Hace unos meses, se le preguntó a R. C. Sproul con qué doctrina luchaba más. Él respondió: «El infierno».
Es reconfortante saber que un gigante de la teología como Sproul todavía lucha con algo con lo que yo he luchado toda mi vida cristiana.
La doctrina del infierno es incómoda para la mayoría de nosotros. Sin embargo, nuestra comprensión del infierno da forma a nuestra visión del evangelio, la santidad de Dios y nuestra depravación. Si no aceptamos la realidad del infierno, no entenderemos correctamente la gloria del evangelio.
La realidad del infierno
Una amiga me desafió una vez a que le mostrara dónde habla Jesús del infierno en los Evangelios. Incluso una lectura superficial muestra que Jesús habló mucho de él. De hecho, Jesús habló del infierno más que cualquier otra persona en la Biblia. En Lucas 16, describe un gran abismo por el que «nadie puede cruzar desde allí hasta nosotros». En Mateo 25, Jesús habla de un tiempo en el que la gente será separada en dos grupos, uno que entrará en su presencia, el otro desterrado al «fuego eterno».
Jesús habla del infierno más de lo que habla del cielo, y lo describe más vívidamente. No se puede negar que Jesús conocía, creía y advertía sobre la realidad absoluta del infierno.
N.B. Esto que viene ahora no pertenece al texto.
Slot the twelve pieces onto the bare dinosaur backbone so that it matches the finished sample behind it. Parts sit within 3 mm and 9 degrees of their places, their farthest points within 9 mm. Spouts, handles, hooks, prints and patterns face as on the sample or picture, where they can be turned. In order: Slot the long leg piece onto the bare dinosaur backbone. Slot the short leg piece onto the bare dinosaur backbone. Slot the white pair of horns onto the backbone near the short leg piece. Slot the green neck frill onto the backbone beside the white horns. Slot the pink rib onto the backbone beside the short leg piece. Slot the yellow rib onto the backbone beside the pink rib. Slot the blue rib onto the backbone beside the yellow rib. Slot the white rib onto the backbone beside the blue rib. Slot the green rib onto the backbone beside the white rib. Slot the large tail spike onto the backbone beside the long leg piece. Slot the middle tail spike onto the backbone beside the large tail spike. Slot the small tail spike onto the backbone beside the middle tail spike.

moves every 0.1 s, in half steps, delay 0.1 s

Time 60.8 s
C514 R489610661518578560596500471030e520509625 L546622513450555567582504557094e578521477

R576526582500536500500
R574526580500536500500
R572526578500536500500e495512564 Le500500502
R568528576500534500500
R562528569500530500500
Jesús no sólo hace referencia al infierno, lo describe con gran detalle. Dice que es un lugar de tormento eterno (Lucas 16:23), de fuego inextinguible (Marcos 9:43), donde el gusano no muere (Marcos 9:48), donde la gente rechinará los dientes de angustia y arrepentimiento (Mateo 13:42), y del que no hay retorno, ni siquiera para avisar a los seres queridos (Lucas 16:19-31). Llama al infierno un lugar de «tinieblas exteriores» (Mt. 25:30), comparándolo con la «Gehena» (Mt. 10:28), que era un vertedero fuera de las murallas de Jerusalén donde se quemaba la basura y abundaban los gusanos. Jesús habla del infierno más de lo que habla del cielo, y lo describe de forma más vívida. No se puede negar que Jesús conocía, creía y advertía sobre la realidad absoluta del infierno.
Razón del infierno
Jesús tiene que hablar del infierno porque es el destino que le espera a todas las personas aparte de él. A causa del pecado de Adán, todos somos culpables y merecemos el castigo eterno de Dios. En contra de la creencia popular, el infierno no es un lugar al que Dios envía a los que han sido especialmente malos; es nuestro destino por defecto. Necesitamos un salvador o estamos condenados.
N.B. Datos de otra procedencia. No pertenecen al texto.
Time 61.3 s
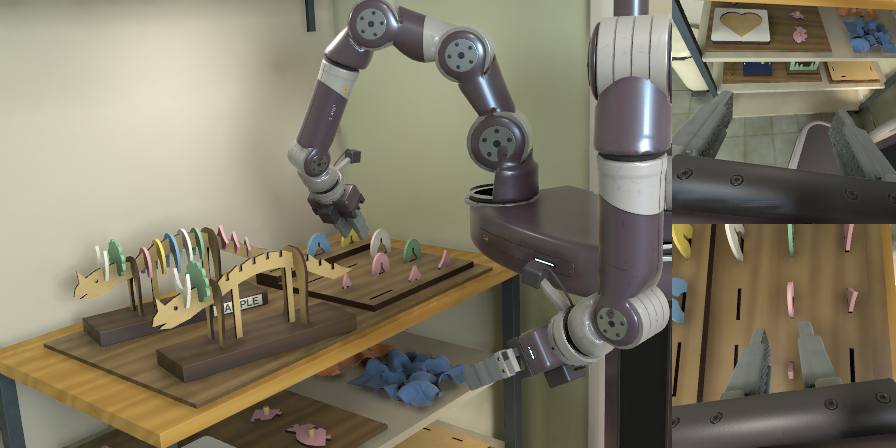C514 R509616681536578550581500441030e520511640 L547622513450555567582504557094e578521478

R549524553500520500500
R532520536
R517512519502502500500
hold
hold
Así que nos quedan dos opciones: quedarnos en nuestro estado de depravación y ser castigados eternamente, o someternos al Salvador y aceptar su regalo de redención.
Bondad de Dios
La única verdad que me permite aceptar la justicia del infierno es la certeza indiscutible de la bondad de Dios. Mientras que la noción del infierno me resulta difícil de entender, Jesús (con las manos llenas de clavos) es digno de toda mi confianza. Su bondad hace que, en última instancia, no mire al infierno, sino a la cruz.
La única verdad que me permite aceptar la justicia del infierno es la certeza indiscutible de la bondad de Dios.
Dios es grande y bueno a la vez. Su grandeza nos hace doblar la rodilla, gritar de asombro y maravilla, y temerle. Nos damos cuenta de que no merecemos la salvación; merecemos el castigo. Su bondad, por otro lado, nos hace levantarnos en una alabanza sin fin, agradecidos por un Salvador. Su misericordia nos permite entrar en su presencia con valentía y sin miedo. Porque es bueno, podemos tener una relación con él como un niño, muy amado, arrebatado de las llamas del infierno.
En su clásico Conocer a Dios, J. I. Packer escribe sobre la bondad y la severidad de Dios: «El carácter de Dios es la garantía de que todos los males serán corregidos algún día; cuando llegue el ‘día de la ira de Dios, cuando se revele su justo juicio’ (Rom 2:5), la retribución será exacta, y no quedarán problemas de injusticia cósmica que nos persigan. Dios es el Juez, así que se hará justicia» (143).
Un día, todo lo que está mal se arreglará. Veremos que todos los caminos de Dios son buenos, incluida la demostración de su justicia eterna. Por ahora, caminamos con humildad y fe, confiando con el apóstol Pablo: «¡Oh, la profundidad de las riquezas, de la sabiduría y del conocimiento de Dios! Qué insondables son sus juicios y qué inescrutables sus caminos!» (Rom. 11:33).